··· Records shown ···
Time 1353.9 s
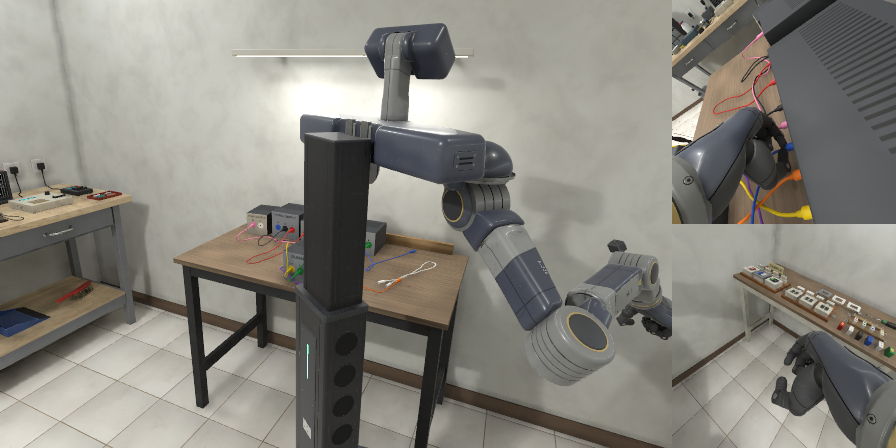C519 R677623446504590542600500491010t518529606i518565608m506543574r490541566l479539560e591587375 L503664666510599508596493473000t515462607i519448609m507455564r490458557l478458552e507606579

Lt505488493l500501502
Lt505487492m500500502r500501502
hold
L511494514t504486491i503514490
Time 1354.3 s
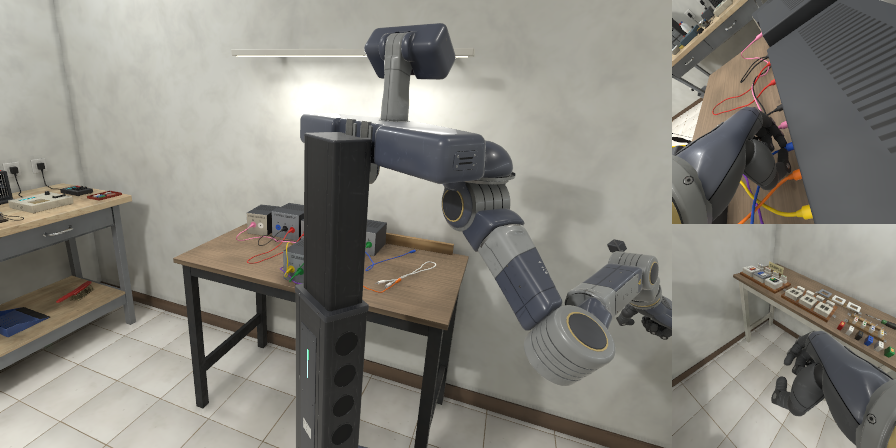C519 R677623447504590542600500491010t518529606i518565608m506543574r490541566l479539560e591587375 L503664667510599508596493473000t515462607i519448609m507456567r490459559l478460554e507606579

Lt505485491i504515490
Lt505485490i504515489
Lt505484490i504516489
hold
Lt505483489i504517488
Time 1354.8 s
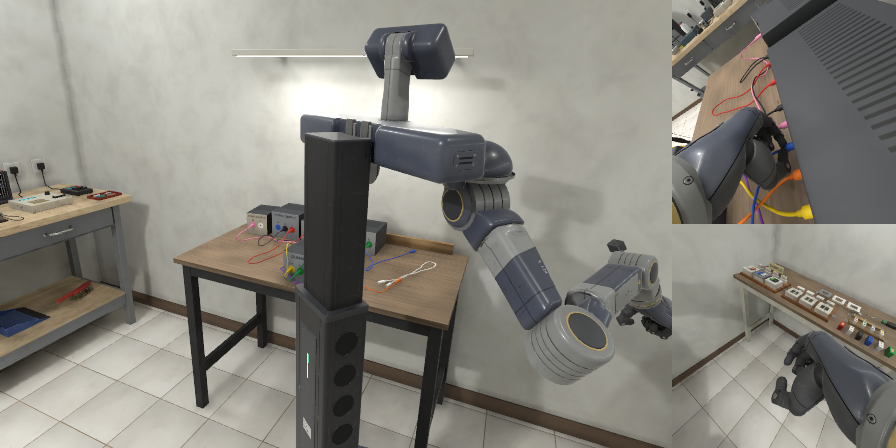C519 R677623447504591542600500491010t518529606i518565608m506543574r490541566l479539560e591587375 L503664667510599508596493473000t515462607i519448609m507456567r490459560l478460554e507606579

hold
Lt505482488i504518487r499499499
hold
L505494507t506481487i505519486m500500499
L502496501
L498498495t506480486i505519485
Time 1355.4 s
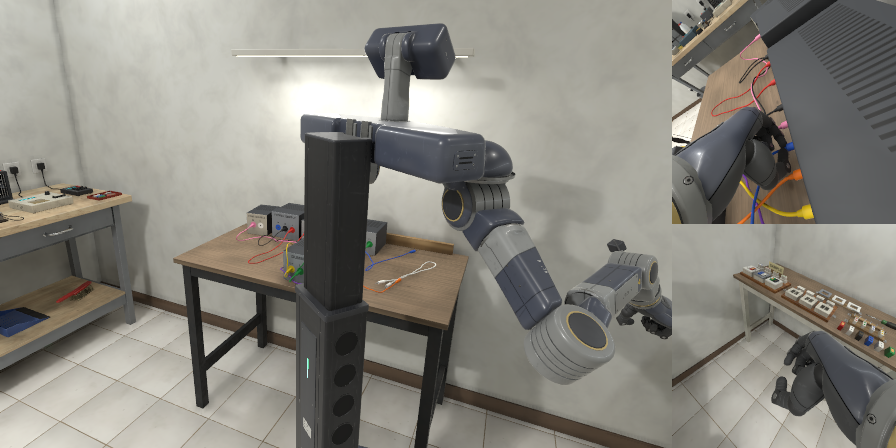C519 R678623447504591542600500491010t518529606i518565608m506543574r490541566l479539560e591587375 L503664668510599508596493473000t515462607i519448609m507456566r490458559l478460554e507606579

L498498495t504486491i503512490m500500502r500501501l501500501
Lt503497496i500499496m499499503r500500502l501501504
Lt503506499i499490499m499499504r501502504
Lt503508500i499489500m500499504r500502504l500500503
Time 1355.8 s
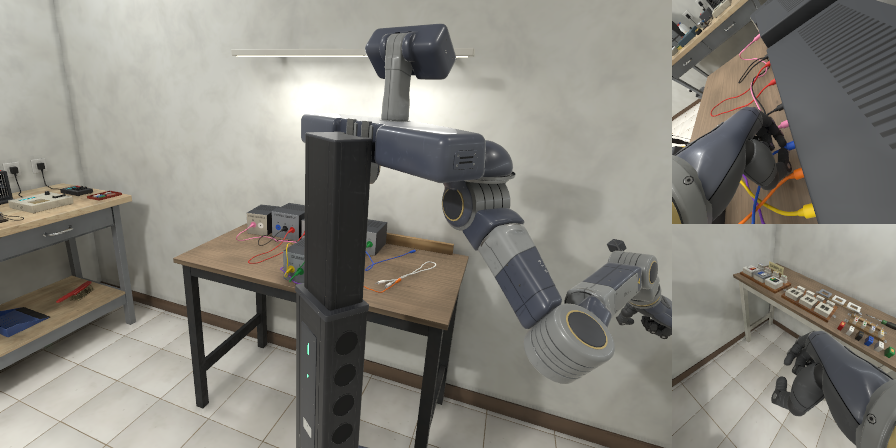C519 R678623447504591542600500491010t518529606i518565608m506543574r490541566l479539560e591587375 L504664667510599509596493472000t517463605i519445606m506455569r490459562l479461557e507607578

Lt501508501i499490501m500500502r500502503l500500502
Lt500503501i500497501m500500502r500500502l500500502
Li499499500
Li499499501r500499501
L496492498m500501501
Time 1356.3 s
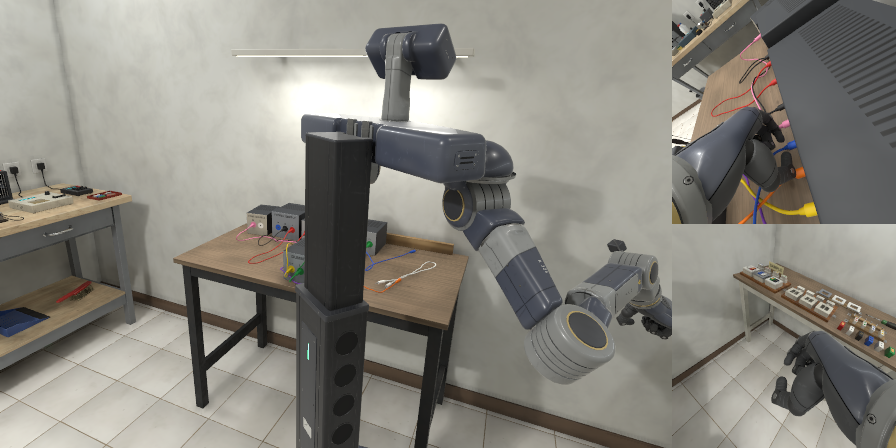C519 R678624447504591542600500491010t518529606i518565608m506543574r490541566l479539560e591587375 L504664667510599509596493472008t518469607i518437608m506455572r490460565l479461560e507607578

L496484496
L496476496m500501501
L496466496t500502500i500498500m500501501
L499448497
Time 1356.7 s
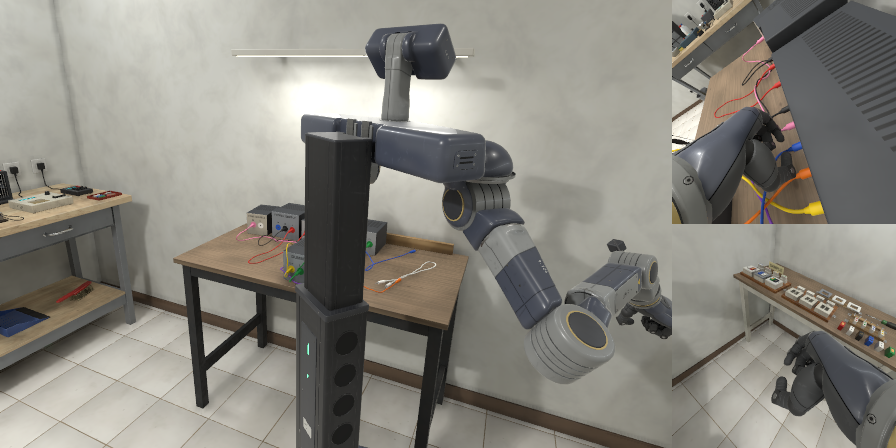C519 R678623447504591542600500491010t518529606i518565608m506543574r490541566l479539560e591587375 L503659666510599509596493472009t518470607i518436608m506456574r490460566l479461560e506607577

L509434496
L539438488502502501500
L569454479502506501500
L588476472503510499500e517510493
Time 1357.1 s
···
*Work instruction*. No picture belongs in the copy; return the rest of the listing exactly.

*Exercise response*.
Time 1353.9 s
C519 R677623446504590542600500491010t518529606i518565608m506543574r490541566l479539560e591587375 L503664666510599508596493473000t515462607i519448609m507455564r490458557l478458552e507606579

Lt505488493l500501502
Lt505487492m500500502r500501502
hold
L511494514t504486491i503514490
Time 1354.3 s
C519 R677623447504590542600500491010t518529606i518565608m506543574r490541566l479539560e591587375 L503664667510599508596493473000t515462607i519448609m507456567r490459559l478460554e507606579

Lt505485491i504515490
Lt505485490i504515489
Lt505484490i504516489
hold
Lt505483489i504517488
Time 1354.8 s
C519 R677623447504591542600500491010t518529606i518565608m506543574r490541566l479539560e591587375 L503664667510599508596493473000t515462607i519448609m507456567r490459560l478460554e507606579

hold
Lt505482488i504518487r499499499
hold
L505494507t506481487i505519486m500500499
L502496501
L498498495t506480486i505519485
Time 1355.4 s
C519 R678623447504591542600500491010t518529606i518565608m506543574r490541566l479539560e591587375 L503664668510599508596493473000t515462607i519448609m507456566r490458559l478460554e507606579

L498498495t504486491i503512490m500500502r500501501l501500501
Lt503497496i500499496m499499503r500500502l501501504
Lt503506499i499490499m499499504r501502504
Lt503508500i499489500m500499504r500502504l500500503
Time 1355.8 s
C519 R678623447504591542600500491010t518529606i518565608m506543574r490541566l479539560e591587375 L504664667510599509596493472000t517463605i519445606m506455569r490459562l479461557e507607578

Lt501508501i499490501m500500502r500502503l500500502
Lt500503501i500497501m500500502r500500502l500500502
Li499499500
Li499499501r500499501
L496492498m500501501
Time 1356.3 s
C519 R678624447504591542600500491010t518529606i518565608m506543574r490541566l479539560e591587375 L504664667510599509596493472008t518469607i518437608m506455572r490460565l479461560e507607578

L496484496
L496476496m500501501
L496466496t500502500i500498500m500501501
L499448497
Time 1356.7 s
C519 R678623447504591542600500491010t518529606i518565608m506543574r490541566l479539560e591587375 L503659666510599509596493472009t518470607i518436608m506456574r490460566l479461560e506607577

L509434496
L539438488502502501500
L569454479502506501500
L588476472503510499500e517510493
Time 1357.1 s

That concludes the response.